The earnings call presents a mixed but generally positive outlook. Key positive aspects include strong EBITDA growth, cost reductions, and new business wins. However, there are concerns about revenue guidance and market softness, particularly in residential sectors. The Q&A highlights growth opportunities in power generation and medical markets, with positive sentiment from analysts. Incremental margin improvements and strategic partnerships further support a positive sentiment. Despite some uncertainties, the overall sentiment leans towards positive due to the company's strategic focus and expected profitability improvements.
The earnings call reveals mixed signals. Financial performance shows declines in net sales and adjusted EBITDA, but cost reduction and operational improvements are positive. The Q&A highlights potential risks in supply chain, competition, and economic conditions, but also opportunities in new business wins and market expansion. Guidance is optimistic, but vague responses on plant closures and pipeline realization add uncertainty. The balance of positive and negative factors suggests a neutral stock price movement.

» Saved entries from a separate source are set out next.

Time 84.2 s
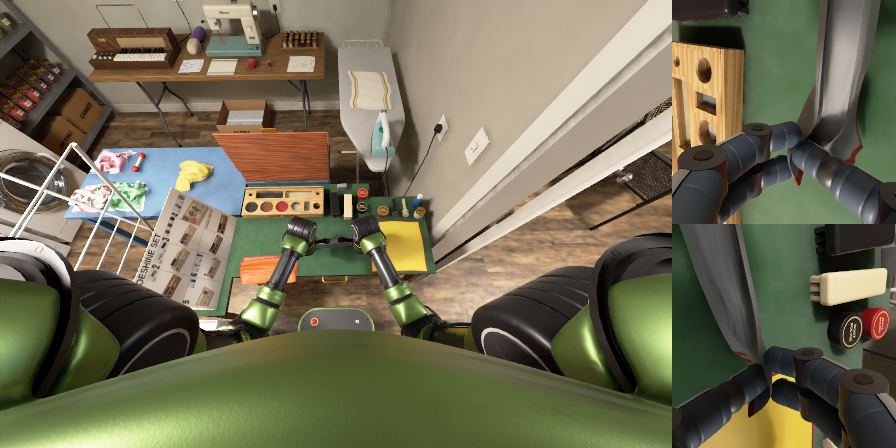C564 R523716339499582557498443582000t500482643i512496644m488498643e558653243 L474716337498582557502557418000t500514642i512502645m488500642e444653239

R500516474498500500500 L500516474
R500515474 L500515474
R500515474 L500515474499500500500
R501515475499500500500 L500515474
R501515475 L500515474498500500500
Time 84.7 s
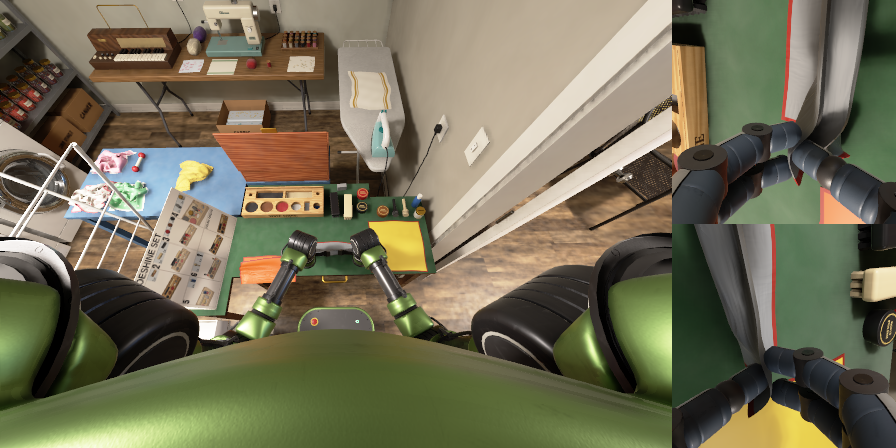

The earnings call highlights several concerns: declining net sales and EBITDA year-over-year, supply chain and economic challenges, and potential impacts from tariffs and market transitions. Despite cost reduction plans and some new business wins, the guidance reflects uncertainty, and management's lack of clarity on plant closures adds to investor apprehension. The automotive market's decline, coupled with weak immediate financial performance, suggests a negative sentiment, likely leading to a stock price decline in the near term.